Europe : tous les acteurs de l’IT vont-ils devenir des opérateurs d’infrastructures critiques ?

Via la directive sur la sécurité des réseaux et les infrastructures critiques, l’Union européenne pourrait renforcer les obligations de sécurité des acteurs de la société de l’information. L’écosystème s’inquiète.

Examinée jeudi 27 novembre par la formation « télécoms, transports, énergie » du Conseil de l’UE, la proposition de directive sur la sécurité des réseaux et de l’information (SRI ou NIS en anglais) pourrait faire de tous les acteurs des technologies de l’information – des kiosques d’applications aux réseaux sociaux – des opérateurs d’infrastructures critiques, qualification jusqu’ici essentiellement réservée aux entreprises de l’énergie, des télécoms, de la santé et des transports.

Élever le niveau de cybersécurité de l’UE

La proposition « obligerait tous les États membres, les facilitateurs de services Internet clés et les opérateurs d’infrastructures critiques comme les plateformes de commerce électronique et les réseaux sociaux, ainsi que les acteurs économiques des secteurs de l’énergie, des transports, des services bancaires et des soins de santé à garantir un environnement numérique offrant des gages de sécurité et de confiance dans toute l’UE », expliquait la Commission européenne lors de la présentation, en février 2013, de son plan de cybersécurité pour l’Union européenne.

Votée en mars 2014 par le Parlement européen, la proposition de directive visant à élever le niveau commun de sécurité de l’Union européenne est soutenue par la filière IT. Mais la perspective d’une extension indifférenciée des obligations de sécurité aux entreprises de la société de l’information par le Conseil de l’UE alarme les organisations professionnelles. En particulier l’obligation de signalement des incidents de sécurité auprès d’agences nationales de sécurité des systèmes d’information.
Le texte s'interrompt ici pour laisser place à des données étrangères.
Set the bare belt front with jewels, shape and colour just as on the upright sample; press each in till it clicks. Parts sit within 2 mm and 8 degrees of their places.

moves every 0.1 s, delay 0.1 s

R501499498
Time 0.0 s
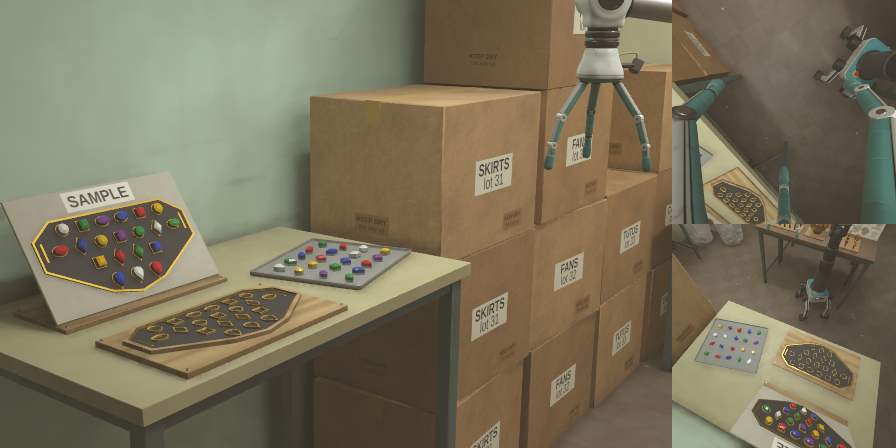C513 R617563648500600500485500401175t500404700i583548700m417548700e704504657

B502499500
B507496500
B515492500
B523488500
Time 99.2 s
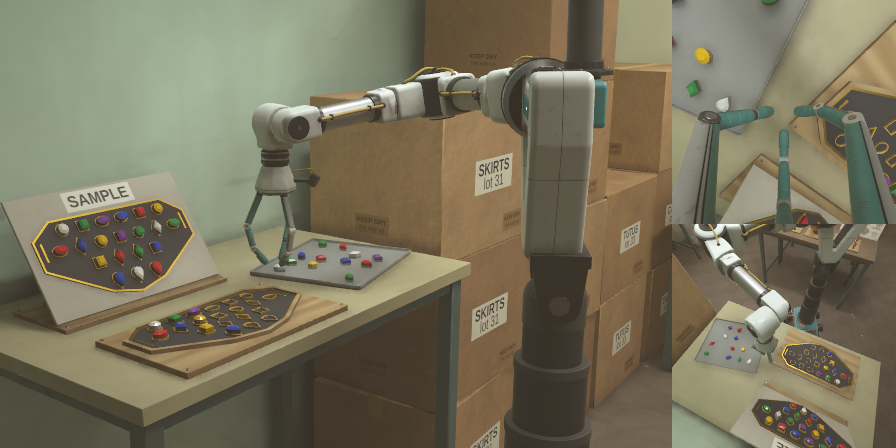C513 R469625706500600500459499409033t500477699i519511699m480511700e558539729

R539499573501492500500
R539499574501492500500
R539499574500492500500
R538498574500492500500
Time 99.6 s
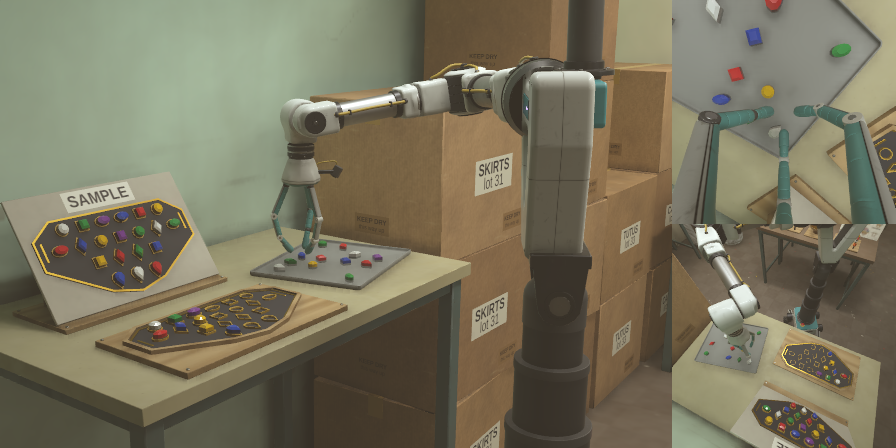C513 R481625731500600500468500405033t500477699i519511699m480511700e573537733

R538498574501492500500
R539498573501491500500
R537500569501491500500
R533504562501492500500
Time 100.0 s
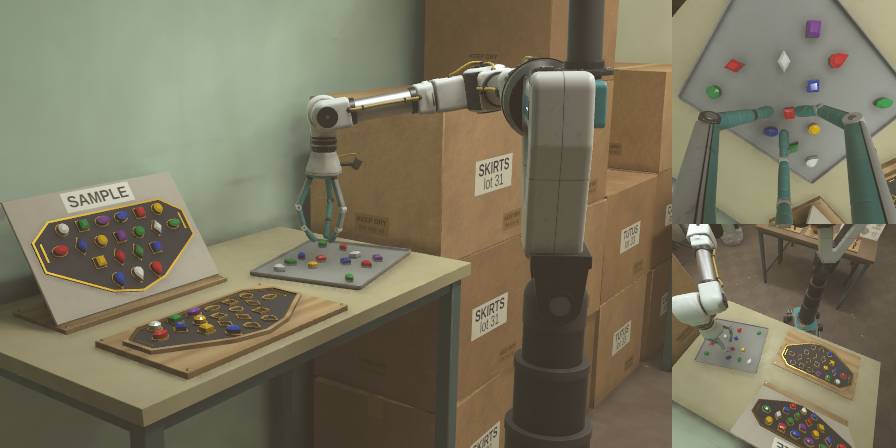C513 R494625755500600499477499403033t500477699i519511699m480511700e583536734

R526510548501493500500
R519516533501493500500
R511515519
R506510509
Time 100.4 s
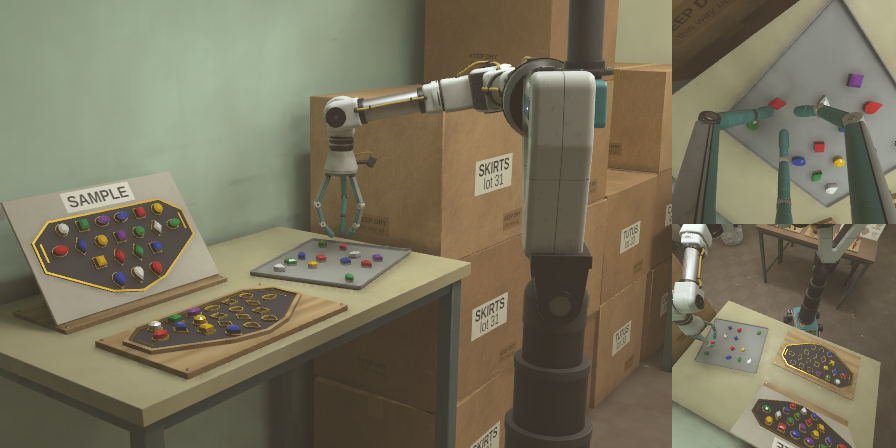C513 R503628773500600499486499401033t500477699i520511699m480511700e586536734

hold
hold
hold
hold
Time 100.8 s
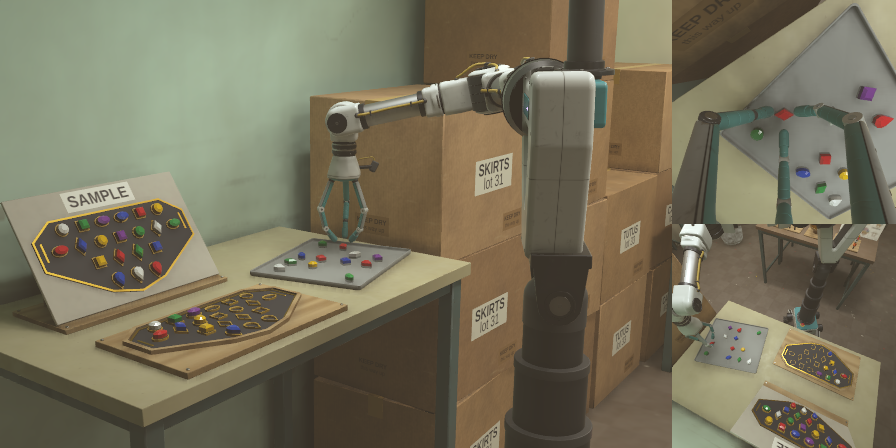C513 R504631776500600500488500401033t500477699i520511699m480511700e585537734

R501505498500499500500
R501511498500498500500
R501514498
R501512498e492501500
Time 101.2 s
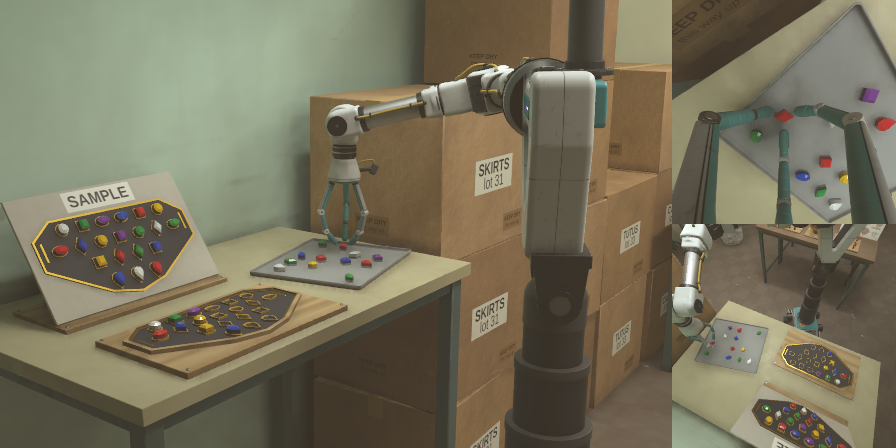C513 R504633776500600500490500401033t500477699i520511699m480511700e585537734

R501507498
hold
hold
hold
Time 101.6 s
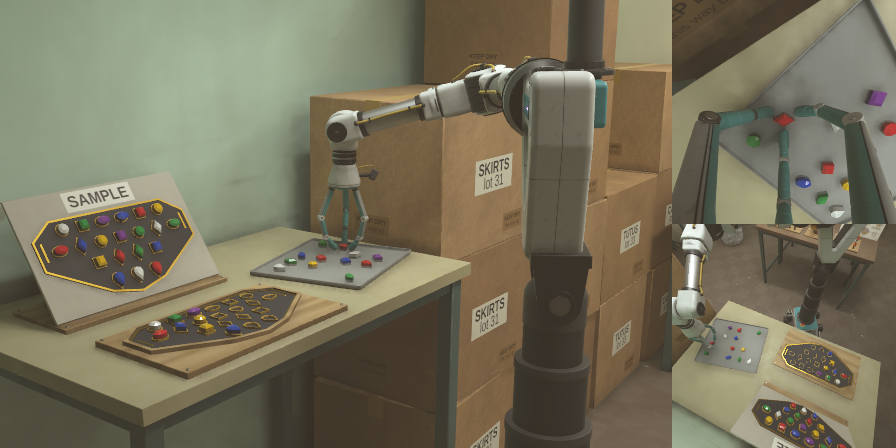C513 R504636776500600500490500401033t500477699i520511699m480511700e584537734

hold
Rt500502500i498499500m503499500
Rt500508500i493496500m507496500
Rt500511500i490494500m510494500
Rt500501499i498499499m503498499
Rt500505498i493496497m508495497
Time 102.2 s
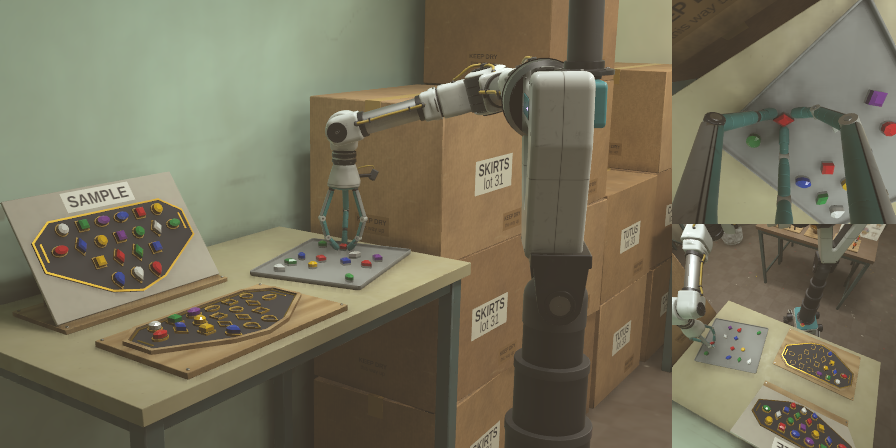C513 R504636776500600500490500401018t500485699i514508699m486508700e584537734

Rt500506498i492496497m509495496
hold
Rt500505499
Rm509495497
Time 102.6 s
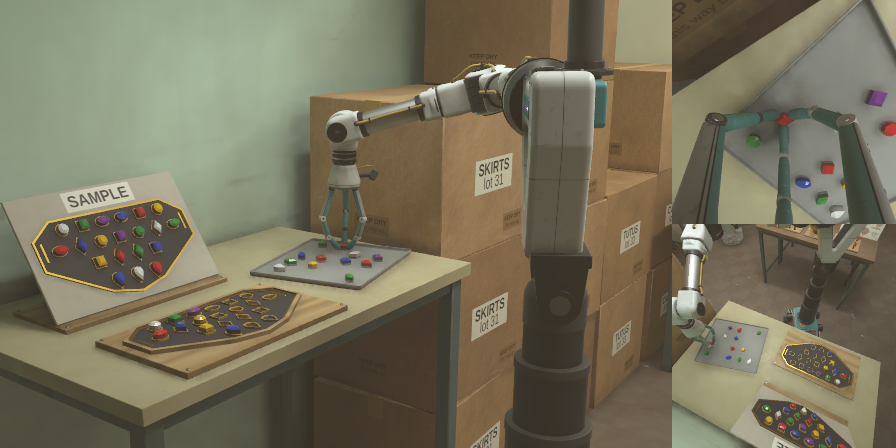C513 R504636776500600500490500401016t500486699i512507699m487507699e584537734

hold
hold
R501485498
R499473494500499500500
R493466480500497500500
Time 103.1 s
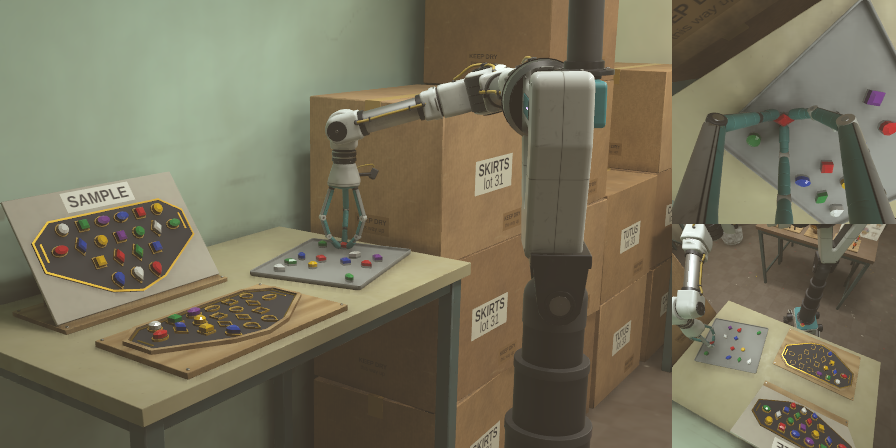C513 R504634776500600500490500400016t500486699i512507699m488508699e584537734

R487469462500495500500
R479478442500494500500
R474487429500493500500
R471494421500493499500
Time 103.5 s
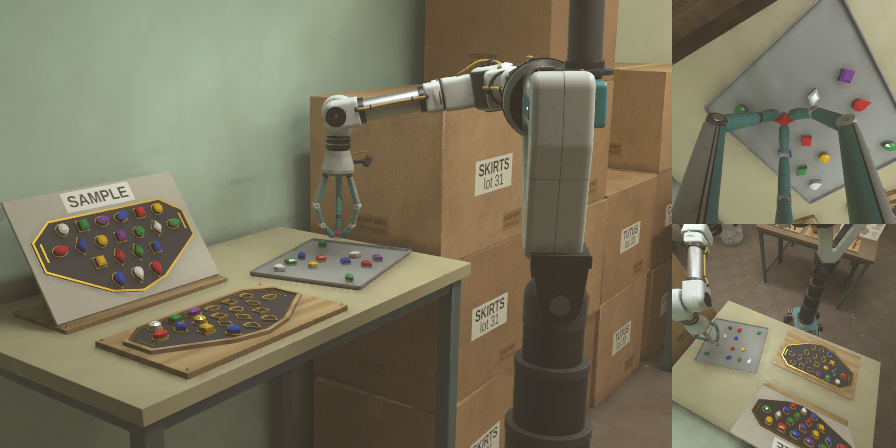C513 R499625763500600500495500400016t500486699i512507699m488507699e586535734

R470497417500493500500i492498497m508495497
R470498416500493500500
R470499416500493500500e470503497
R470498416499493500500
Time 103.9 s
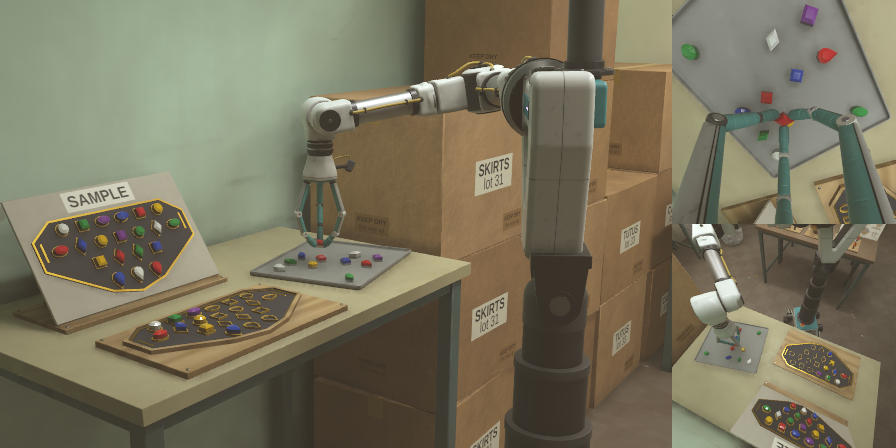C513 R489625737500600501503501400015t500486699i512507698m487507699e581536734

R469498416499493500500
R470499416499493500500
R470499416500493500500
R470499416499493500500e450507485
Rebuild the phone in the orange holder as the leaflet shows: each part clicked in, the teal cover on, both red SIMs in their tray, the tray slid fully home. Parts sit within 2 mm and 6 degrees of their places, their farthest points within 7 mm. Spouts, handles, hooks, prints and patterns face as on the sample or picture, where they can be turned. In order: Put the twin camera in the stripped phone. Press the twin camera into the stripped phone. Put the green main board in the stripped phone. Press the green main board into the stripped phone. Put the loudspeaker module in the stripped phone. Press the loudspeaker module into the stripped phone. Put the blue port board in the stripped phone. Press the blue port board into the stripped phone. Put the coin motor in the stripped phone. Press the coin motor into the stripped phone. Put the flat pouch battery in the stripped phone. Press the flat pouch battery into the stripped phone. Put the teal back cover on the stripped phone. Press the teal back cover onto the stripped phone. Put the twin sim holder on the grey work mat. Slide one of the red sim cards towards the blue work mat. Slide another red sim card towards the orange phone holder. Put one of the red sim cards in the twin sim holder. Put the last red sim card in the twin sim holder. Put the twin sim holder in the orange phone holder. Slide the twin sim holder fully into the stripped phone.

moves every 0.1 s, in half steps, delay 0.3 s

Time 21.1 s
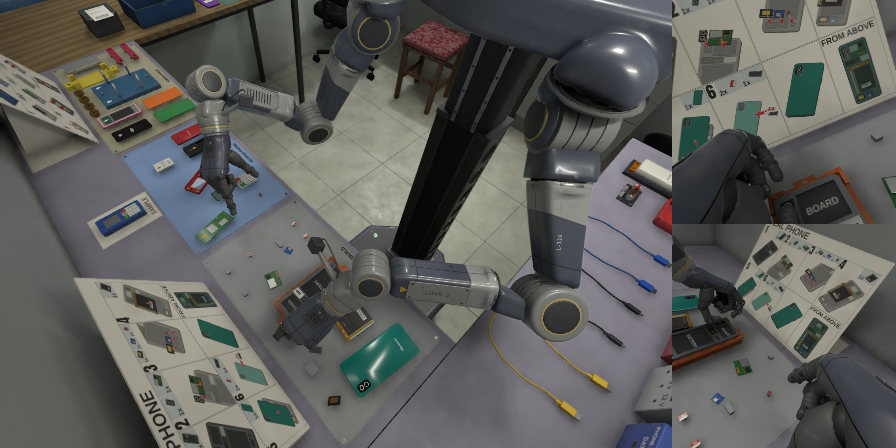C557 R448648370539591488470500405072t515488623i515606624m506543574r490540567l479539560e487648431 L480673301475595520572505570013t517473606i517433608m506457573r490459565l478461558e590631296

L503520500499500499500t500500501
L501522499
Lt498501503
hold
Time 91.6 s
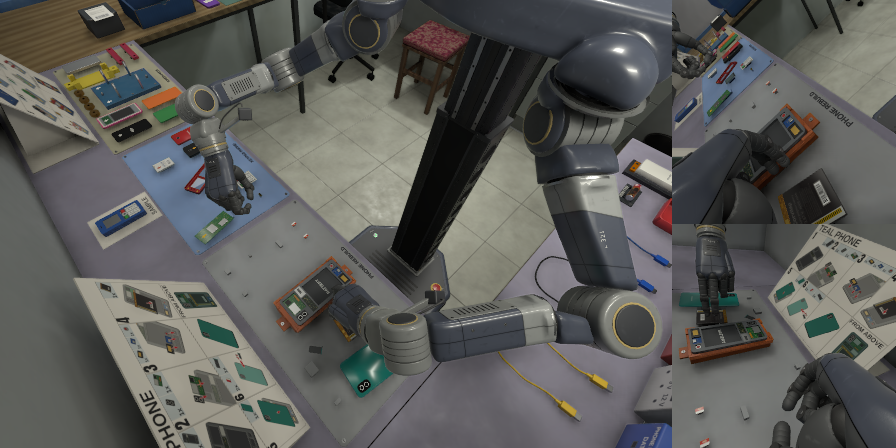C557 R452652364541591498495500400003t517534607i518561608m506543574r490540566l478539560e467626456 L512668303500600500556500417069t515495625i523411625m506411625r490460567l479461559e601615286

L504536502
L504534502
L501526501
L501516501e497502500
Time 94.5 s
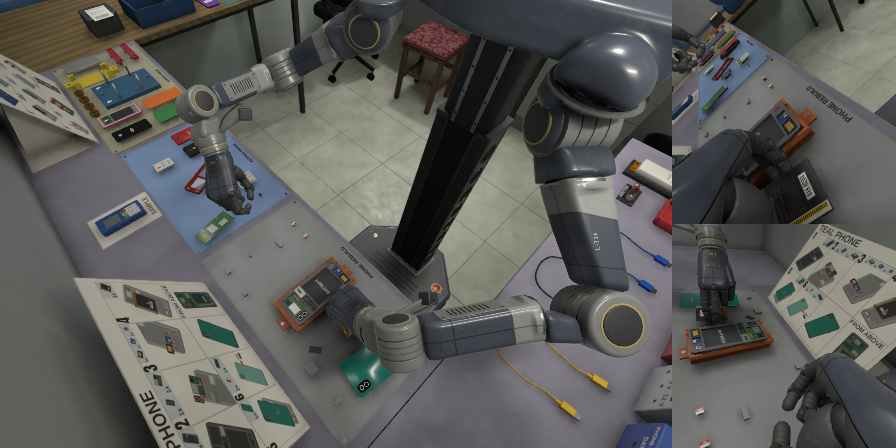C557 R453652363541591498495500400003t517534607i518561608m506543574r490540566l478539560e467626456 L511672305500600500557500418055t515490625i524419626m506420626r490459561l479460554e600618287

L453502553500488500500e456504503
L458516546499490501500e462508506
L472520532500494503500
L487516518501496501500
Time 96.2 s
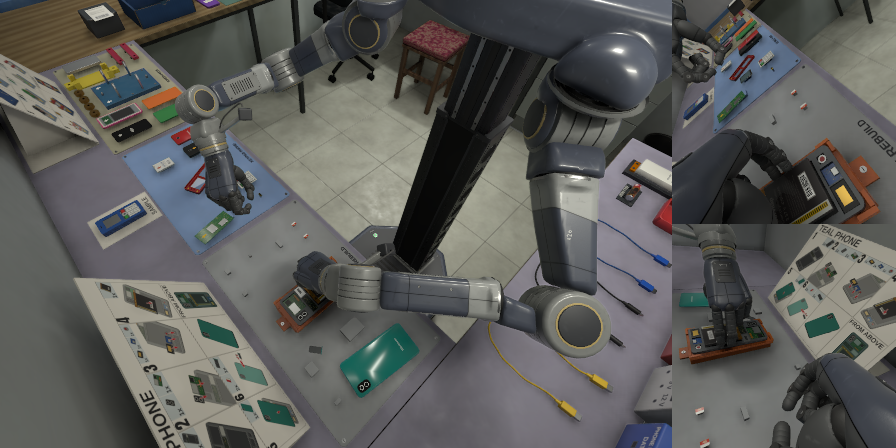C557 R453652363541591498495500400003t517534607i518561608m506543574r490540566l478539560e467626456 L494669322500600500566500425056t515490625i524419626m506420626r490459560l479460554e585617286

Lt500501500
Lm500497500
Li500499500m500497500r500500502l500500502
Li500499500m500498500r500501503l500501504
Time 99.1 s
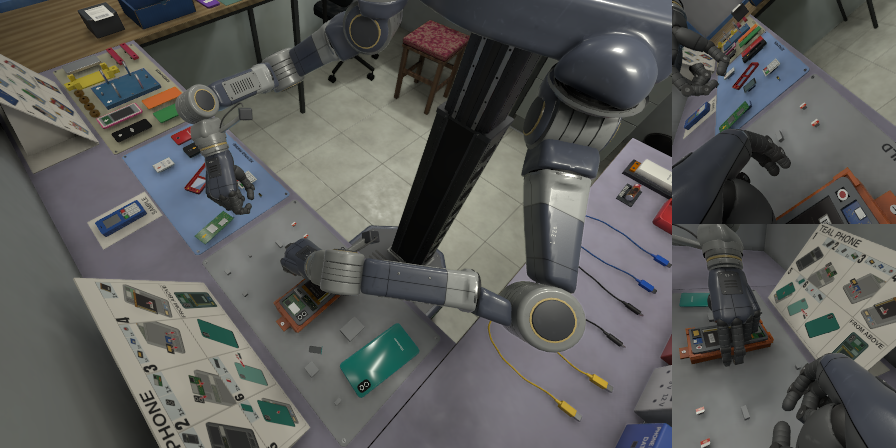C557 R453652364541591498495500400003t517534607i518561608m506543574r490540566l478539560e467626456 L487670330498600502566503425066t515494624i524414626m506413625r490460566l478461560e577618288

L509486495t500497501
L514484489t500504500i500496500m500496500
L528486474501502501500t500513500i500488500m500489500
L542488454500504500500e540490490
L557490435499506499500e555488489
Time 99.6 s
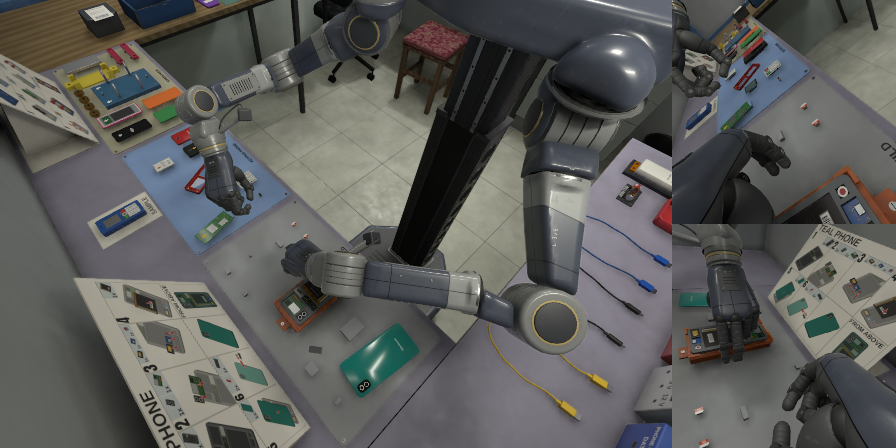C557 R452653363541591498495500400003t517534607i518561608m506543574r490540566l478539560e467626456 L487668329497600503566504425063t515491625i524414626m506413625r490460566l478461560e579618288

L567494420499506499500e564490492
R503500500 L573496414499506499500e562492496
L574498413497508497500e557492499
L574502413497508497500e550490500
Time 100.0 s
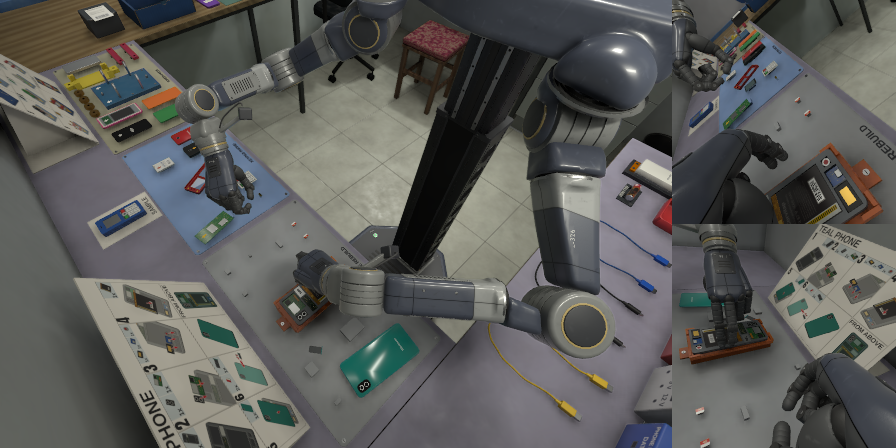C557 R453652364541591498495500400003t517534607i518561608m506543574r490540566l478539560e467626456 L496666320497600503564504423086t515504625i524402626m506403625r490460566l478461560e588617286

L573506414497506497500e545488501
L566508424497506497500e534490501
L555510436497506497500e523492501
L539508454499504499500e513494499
Gestion du risque, priorisation et criticité

La chambre patronale des ESN/SSII, Syntec Numérique, redoute un détournement des ressources nécessaires aux opérateurs d’importance vitale (OIV) vers les services de messagerie, les réseaux sociaux et les jeux en ligne. Et s’oppose fermement à une extension qui ouvrirait la porte à la « balkanisation » d’Internet, selon les termes du délégué général de l’organisation, Laurent Baudart.

De son côté, l’Afdel, qui représente en France plus de 300 éditeurs de logiciels et solutions Internet, met en garde « le gouvernement français et le Conseil de l’UE contre une extension qui en réalité pourrait porter atteinte à la compétitivité des entreprises du numérique – dont de nombreuses PME… –, sans atteindre les objectifs poursuivis en termes de sécurité ». L’association considère aussi qu’à l’heure du Cloud computing, « l’absence de priorisation sur les domaines critiques porterait préjudice à la stratégie globale de cybersécurité » de l’UE. L’Afdel appelle les États membres à privilégier une approche « réaliste et proportionnée aux risques » de la directive, telle que votée en mars par les députés européens.